長谷部 これまでやってきたことでもありますし、日本代表に区切りをつけたことでできた時間を使い、ギリシャの難民キャンプ訪問もできましたし、これからも様々な社会貢献をしていきたいと思います。スクールも社会貢献の1つだと思っていますし、地元への恩返しでもあります。サッカーを通じていろいろなものを周りの人たちから与えてもらったので、今度は自分が社会貢献などで恩返しをしたいので、そこに時間を使っていきたいです。今、そういう環境にいられて、すごく幸せですね。

―――今回、高校生をはじめとした多くの若者に、長谷部選手の経験を感じ、知ってもらおうと思っています。様々な悩みを持つ高校生にメッセージをお願いします。

長谷部 高校生たち、学生たちには悩むだけ悩んでほしいですね。悩むことを止めないでほしい。悩むことは悪いことではないし、君たちが悩み、葛藤していることは、これからの自分の未来に対してすごく大事なことであるので。でも、その葛藤の中でも喜びや楽しみを何かに見つけ、その喜びや楽しみを自分だけでなく、周りの人や仲間と共有できる形を探せたら、より大きなものになると思います。
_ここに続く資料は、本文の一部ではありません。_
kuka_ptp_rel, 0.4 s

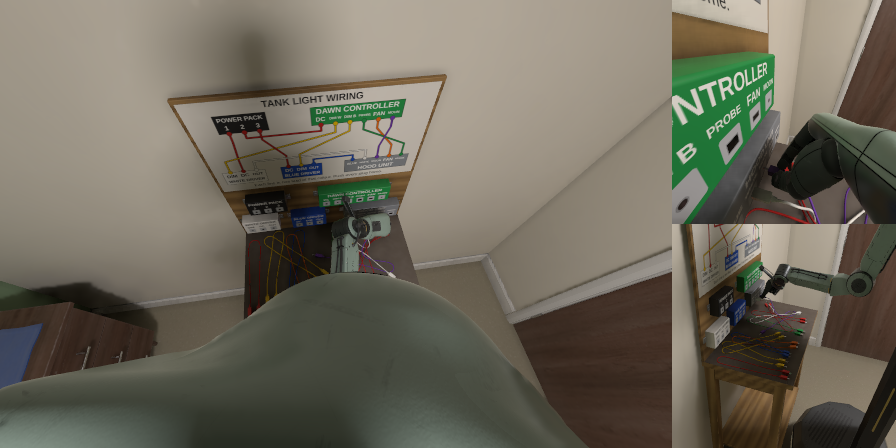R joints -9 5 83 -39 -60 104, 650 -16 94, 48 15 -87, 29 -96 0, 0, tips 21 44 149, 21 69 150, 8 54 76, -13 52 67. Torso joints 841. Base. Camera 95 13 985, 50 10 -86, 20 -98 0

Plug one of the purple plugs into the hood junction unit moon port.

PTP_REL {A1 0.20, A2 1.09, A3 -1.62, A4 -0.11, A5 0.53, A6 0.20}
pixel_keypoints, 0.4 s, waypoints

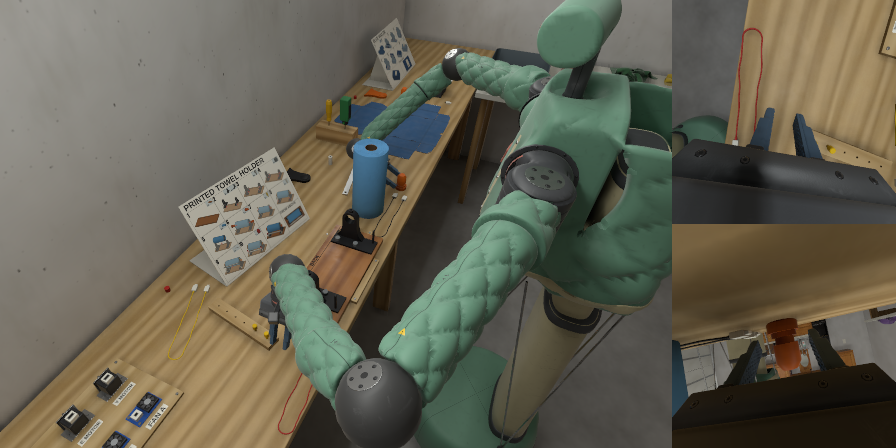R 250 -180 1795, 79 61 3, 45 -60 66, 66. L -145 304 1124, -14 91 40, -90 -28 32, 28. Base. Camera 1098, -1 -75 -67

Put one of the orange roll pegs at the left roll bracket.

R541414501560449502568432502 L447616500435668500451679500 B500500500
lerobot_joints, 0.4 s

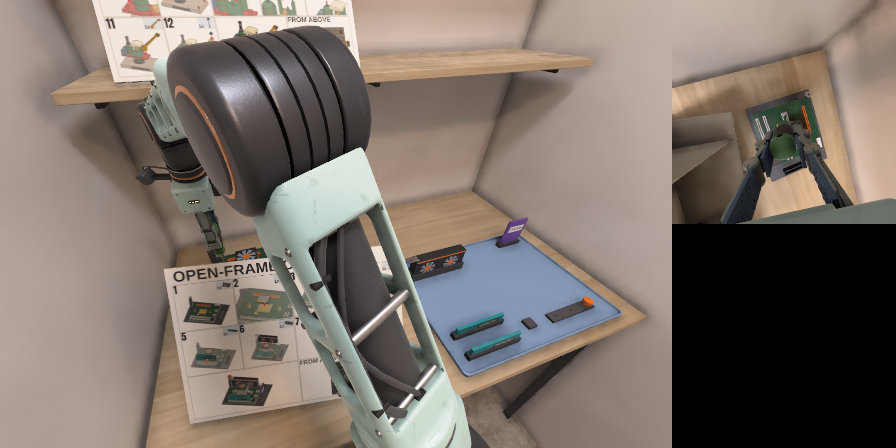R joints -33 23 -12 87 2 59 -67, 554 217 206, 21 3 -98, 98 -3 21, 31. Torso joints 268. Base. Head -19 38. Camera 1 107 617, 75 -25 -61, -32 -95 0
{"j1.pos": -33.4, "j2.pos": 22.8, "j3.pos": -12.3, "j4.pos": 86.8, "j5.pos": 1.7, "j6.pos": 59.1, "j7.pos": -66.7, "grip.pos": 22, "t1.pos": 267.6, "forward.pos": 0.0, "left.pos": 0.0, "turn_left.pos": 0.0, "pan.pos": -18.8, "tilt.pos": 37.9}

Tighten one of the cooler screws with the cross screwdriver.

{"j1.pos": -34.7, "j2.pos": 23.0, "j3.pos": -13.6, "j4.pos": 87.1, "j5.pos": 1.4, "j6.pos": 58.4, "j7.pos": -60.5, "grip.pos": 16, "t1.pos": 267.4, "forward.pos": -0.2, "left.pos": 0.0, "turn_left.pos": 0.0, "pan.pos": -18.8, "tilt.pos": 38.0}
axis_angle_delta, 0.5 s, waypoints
一つ言えるのは、君たちには無限の可能性があるから、とにかく今を一生懸命に悩んで葛藤して、そして楽しんでください。

■長谷部を支え続けたプーマとの関係

―――長谷部選手は学生時代から現在までプーマ一筋ですね。

長谷部 中学、高校、そこからプロのキャリア20年近くをずっとサポートしていただいて。これだけ長い間、自分のサッカー人生とともに歩んでいるものは家族とサポーターとプーマさんぐらいですね。自分の中では一心同体だと思っています。これだけ良い関係性というのは人生の中でなかなか築けるものではないですね。

―――プーマとの長い歴史がある中で、スパイクへのこだわりもどんどん出たのではないですか?

長谷部 僕のこだわりは基本的にフィット感です。革の素材など、自分の足に本当に合うものを要求しますし、もし合わなければ形を変えてもらったり。いろいろなことに対応していただいているので、これまでのキャリアを十分に支えていただいていますね。

―――印象的な出来事はありますか?

長谷部 何かをお願いした時、基本的に断れたことはないです(笑)。担当者の方には、プロ1年目から20年近くずっとサポートをしていただいていますし、そういう関係性もなかなかないですよね。プーマさんとは道具、物という部分だけではなく、“人”という部分。物だけではない、すごく大事な、人間のつながりを感じる関係性ですね。